Physics Informed Generative Machine Learning for Accelerated Quantum-centric Supercomputing
Chayan Patra, Dibyendu Mondal, Sonaldeep Halder, Dipanjali Halder, Mostafizur Rahaman Laskar, Richa Goel, Rahul Maitra
TL;DR
This work tackles noise-induced limitations in quantum-centric supercomputing for electronic structure by fusing physics-informed perturbative screening with RBM-based generative learning to guide configuration recovery. The PIGen-SQD framework anchors hardware samples via MBPT up to rank 4 and uses RBMs to self-consistently expand a focused, symmetry-preserving subspace, dramatically reducing the diagonalization burden while preserving chemical accuracy.

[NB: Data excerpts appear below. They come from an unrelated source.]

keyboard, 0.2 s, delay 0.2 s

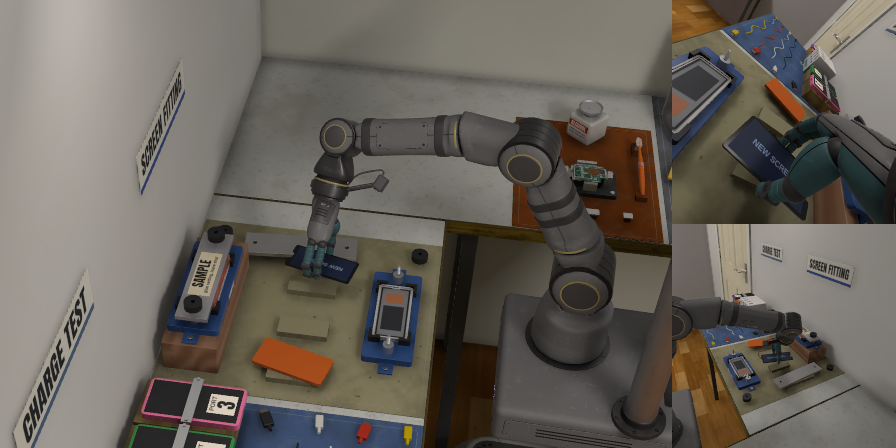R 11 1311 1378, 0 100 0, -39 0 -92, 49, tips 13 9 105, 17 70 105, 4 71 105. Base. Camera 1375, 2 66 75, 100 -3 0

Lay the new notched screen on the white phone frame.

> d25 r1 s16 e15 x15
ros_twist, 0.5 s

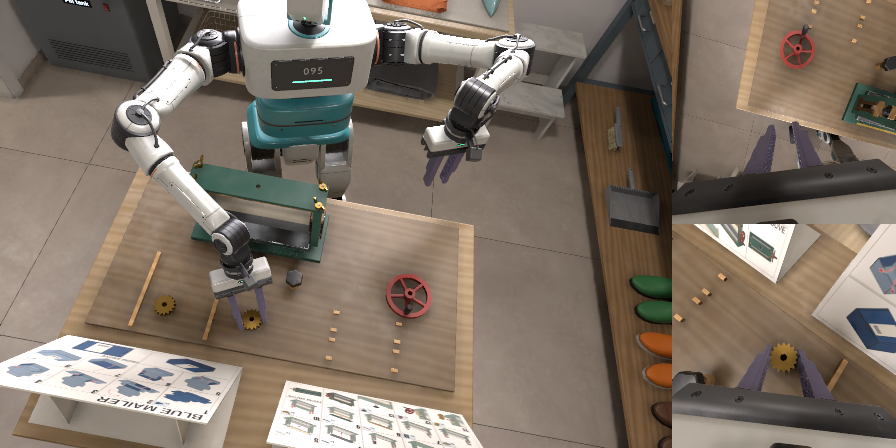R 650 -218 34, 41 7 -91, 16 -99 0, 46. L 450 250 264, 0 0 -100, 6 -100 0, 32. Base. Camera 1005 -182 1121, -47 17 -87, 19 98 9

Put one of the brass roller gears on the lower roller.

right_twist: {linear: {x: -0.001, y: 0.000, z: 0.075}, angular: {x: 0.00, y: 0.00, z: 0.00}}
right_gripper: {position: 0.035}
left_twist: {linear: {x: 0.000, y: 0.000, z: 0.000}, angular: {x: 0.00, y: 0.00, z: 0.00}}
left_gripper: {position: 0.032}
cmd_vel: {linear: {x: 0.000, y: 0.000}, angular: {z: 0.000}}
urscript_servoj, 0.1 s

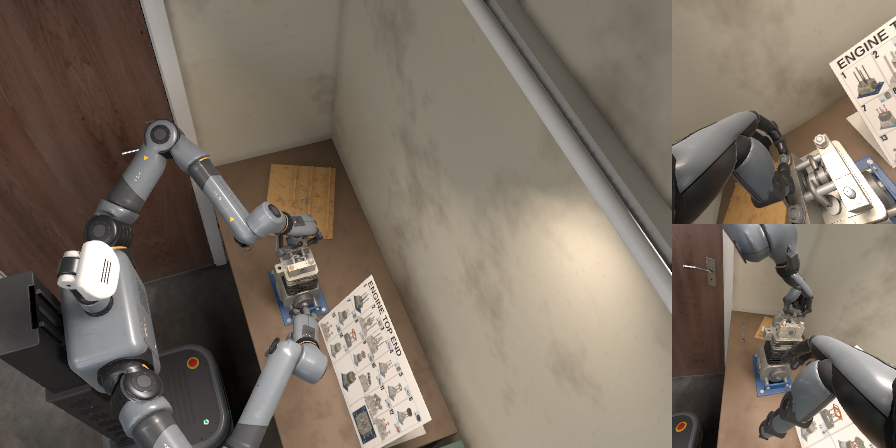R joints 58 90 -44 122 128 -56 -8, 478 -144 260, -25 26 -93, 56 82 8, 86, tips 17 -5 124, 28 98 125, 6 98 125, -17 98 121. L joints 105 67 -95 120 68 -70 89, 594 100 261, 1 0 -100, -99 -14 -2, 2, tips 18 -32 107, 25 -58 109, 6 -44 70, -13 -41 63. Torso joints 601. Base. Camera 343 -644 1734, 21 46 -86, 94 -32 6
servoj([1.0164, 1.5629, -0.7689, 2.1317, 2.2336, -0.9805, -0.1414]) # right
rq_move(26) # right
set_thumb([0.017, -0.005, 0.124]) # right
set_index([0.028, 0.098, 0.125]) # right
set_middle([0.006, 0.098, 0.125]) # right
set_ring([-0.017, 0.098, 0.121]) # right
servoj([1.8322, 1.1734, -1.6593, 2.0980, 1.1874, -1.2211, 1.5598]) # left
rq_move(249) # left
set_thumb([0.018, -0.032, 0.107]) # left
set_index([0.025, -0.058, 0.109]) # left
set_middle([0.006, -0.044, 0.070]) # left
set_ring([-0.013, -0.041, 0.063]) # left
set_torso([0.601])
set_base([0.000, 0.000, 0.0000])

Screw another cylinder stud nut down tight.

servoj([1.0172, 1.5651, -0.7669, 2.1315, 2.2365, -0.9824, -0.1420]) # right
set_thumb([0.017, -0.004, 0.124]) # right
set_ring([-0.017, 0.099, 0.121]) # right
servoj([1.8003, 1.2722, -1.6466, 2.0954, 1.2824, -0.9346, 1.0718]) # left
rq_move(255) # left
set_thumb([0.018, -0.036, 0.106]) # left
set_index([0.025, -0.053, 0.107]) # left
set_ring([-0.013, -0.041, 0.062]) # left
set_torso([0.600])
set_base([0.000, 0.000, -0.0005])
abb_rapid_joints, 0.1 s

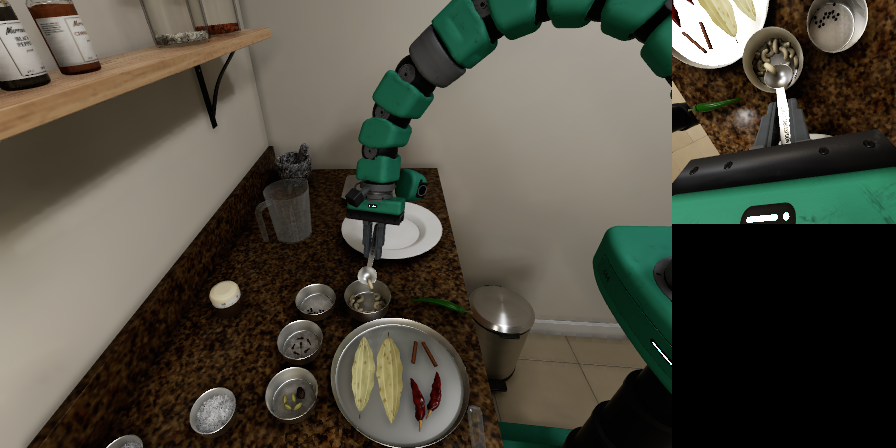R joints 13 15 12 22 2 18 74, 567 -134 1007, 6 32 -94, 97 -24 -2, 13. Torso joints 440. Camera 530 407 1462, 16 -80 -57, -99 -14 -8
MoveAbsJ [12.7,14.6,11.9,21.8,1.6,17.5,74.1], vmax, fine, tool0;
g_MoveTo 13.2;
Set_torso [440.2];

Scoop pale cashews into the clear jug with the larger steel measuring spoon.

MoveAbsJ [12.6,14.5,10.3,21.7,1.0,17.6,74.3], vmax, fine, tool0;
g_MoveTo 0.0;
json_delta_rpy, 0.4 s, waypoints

Demonstrations on IBM Heron R2 hardware for H2O, N2, and C2H2 show up to ~90% reduction in subspace size and orders-of-magnitude improvements in energy accuracy over standard SQD. The approach offers a scalable path toward reliable quantum simulations on utility-scale hardware and lays groundwork for future enhancements with advanced generative models and alternative QCSC variants.
Abstract
Quantum centric supercomputing (QCSC) framework, such as sample-based quantum diagonalization (SQD) holds immense promise toward achieving practical quantum utility to solve challenging problems. QCSC leverages quantum computers to perform the classically intractable task of sampling the dominant fermionic configurations from the Hilbert space that have substantial support to a target state, followed by Hamiltonian diagonalization on a classical processor. However, noisy quantum hardware produces erroneous samples upon measurements, making robust and efficient configuration-recovery strategies essential for a scalable QCSC pipeline. Toward this, in this work, we introduce PIGen-SQD, an efficiently designed QCSC workflow that utilizes the capability of generative machine learning (ML) along with physics-informed configuration screening via implicit low-rank tensor decompositions for accurate fermionic state reconstruction. The physics-informed pruning is based on a class of efficient perturbative measures that, in conjunction with hardware samples, provide a substantial overlap with the target state. This distribution induces an anchoring effect on the generative ML models to stochastically explore only the dominant sector of the Hilbert space for effective identification of additional important configurations in a self-consistent manner. Our numerical experiments performed on IBM Heron R2 quantum processors demonstrate this synergistic workflow produces compact, high-fidelity subspaces that substantially reduce diagonalization cost while maintaining chemical accuracy under strong electronic correlations. By embedding classical many body intuitions directly into the generative ML model, PIGen-SQD advances the robustness and scalability of QCSC algorithms, offering a promising pathway toward chemically reliable quantum simulations on utility-scale quantum hardware.